The first full-time Fringe chief was John Milligan, who had worked for the Arts Council and been a researcher with BBC Scotland. He left in 1976 to run the Craigmillar Festival, and was succeeded by Alistair Moffat, who had been involved in running the first St Andrews Festival in 1971 and had organised a small festival in his hometown of Kelso in 1972.

Moffat left in 1981 to become Head of Arts at Scottish Television. He was replaced by Michael Dale, who had worked with Moffat at the St Andrews Festival and was recommended to apply by him. He had worked at the Cambridge Arts Theatre and Young Vic.
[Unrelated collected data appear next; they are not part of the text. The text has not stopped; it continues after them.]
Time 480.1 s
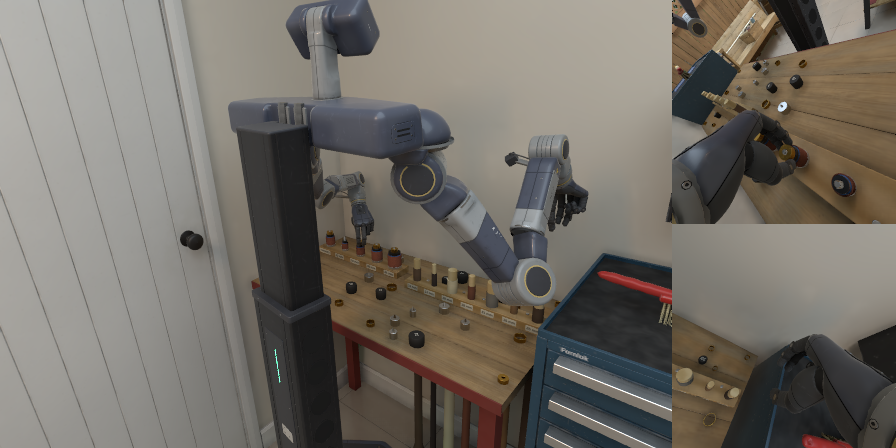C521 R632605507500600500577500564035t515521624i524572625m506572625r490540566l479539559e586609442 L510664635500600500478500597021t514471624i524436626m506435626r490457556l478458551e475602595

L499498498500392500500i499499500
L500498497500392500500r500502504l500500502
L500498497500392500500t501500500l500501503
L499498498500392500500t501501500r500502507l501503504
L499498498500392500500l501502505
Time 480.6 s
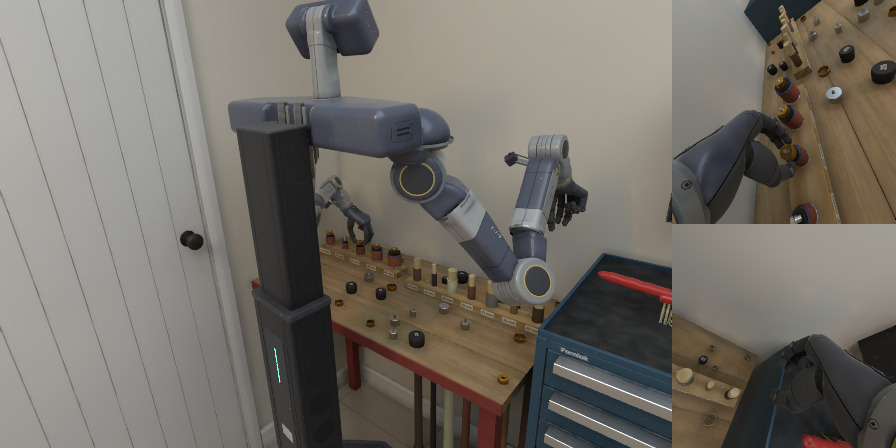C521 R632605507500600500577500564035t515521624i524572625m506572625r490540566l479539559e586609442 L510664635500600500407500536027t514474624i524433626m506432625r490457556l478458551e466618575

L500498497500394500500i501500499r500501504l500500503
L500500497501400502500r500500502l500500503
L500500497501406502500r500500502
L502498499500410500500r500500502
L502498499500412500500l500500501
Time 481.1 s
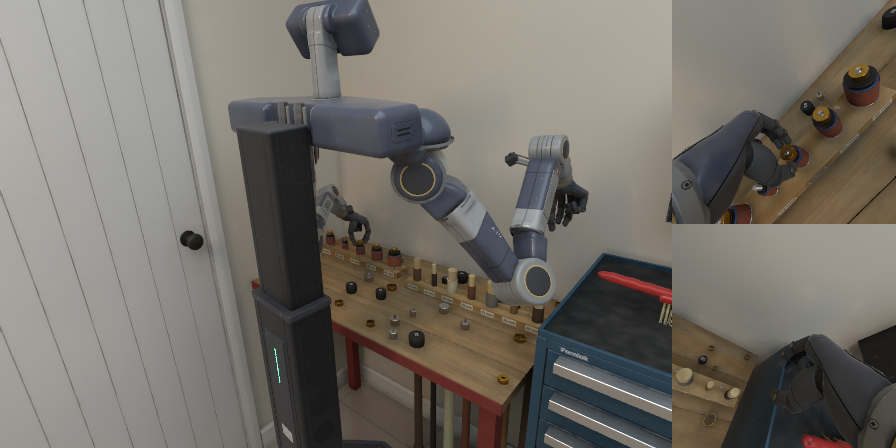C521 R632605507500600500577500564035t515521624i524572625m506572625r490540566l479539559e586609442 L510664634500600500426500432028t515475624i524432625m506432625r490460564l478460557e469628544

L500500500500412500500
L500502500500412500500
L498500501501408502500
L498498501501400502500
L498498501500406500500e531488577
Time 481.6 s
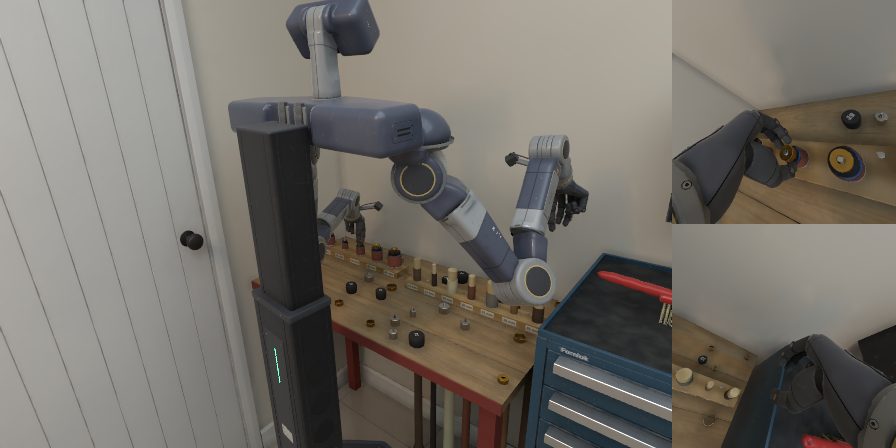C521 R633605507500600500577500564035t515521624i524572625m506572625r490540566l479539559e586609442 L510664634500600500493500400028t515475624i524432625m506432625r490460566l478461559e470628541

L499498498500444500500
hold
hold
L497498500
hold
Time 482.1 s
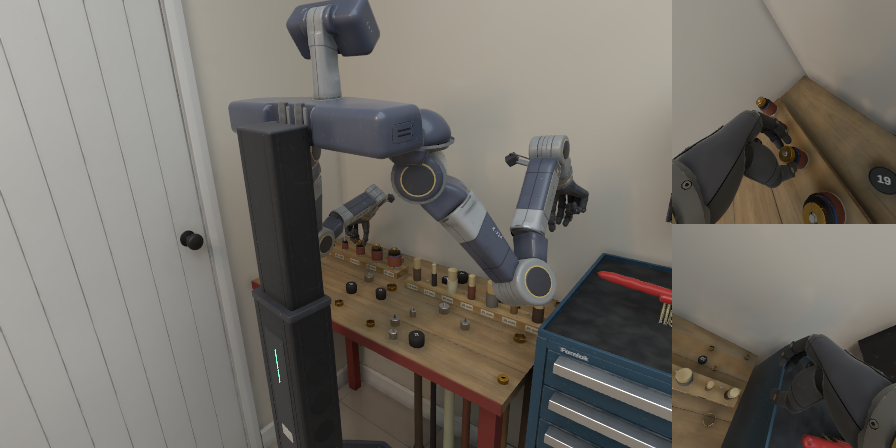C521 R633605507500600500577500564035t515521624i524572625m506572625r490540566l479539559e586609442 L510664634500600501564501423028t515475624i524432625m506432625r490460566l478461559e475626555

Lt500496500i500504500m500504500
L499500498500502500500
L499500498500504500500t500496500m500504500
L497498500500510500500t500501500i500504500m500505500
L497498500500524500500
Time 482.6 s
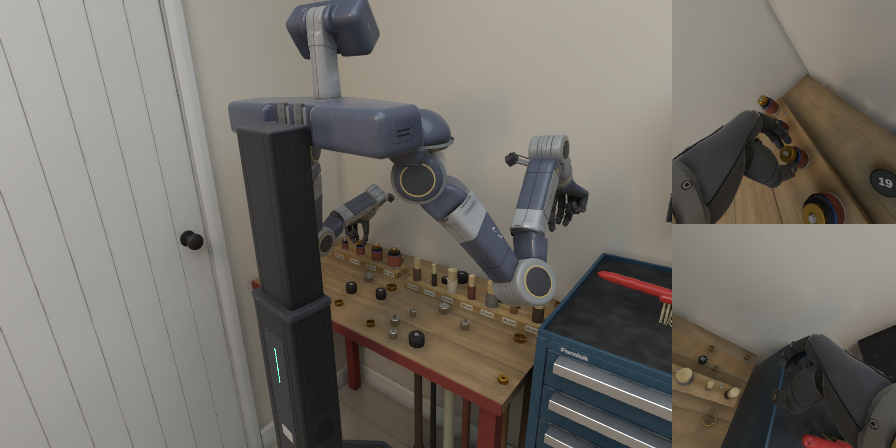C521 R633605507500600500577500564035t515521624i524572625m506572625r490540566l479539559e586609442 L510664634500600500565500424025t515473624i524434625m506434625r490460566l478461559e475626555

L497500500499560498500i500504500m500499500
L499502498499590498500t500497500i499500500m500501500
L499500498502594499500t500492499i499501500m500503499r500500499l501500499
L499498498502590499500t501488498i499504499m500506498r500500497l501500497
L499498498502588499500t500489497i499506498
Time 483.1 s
Dale departed in 1986 to become Head of Events for the Glasgow Garden Festival and was succeeded by his deputy, Mhairi Mackenzie-Robinson, who left in 1993 to pursue a career in business. Hilary Strong served in the position until 1999, when she then became director of the Greenwich Theatre. She was followed by Paul Gudgin (2000–2007), Jon Morgan (2007–2008) and Kath Mainland (2008–2016). In November 2015, Mainland announced her decision to step down as Chief Executive to take on the role of executive director of the Melbourne Festival, and in early 2016 it was announced that her successor would be Shona McCarthy, who had headed up the 2013 Derry-Londonderry UK City of Culture. She took up the position in March 2016, and held it for nine years until March 2025; she was succeeded the following month by Tony Lankester.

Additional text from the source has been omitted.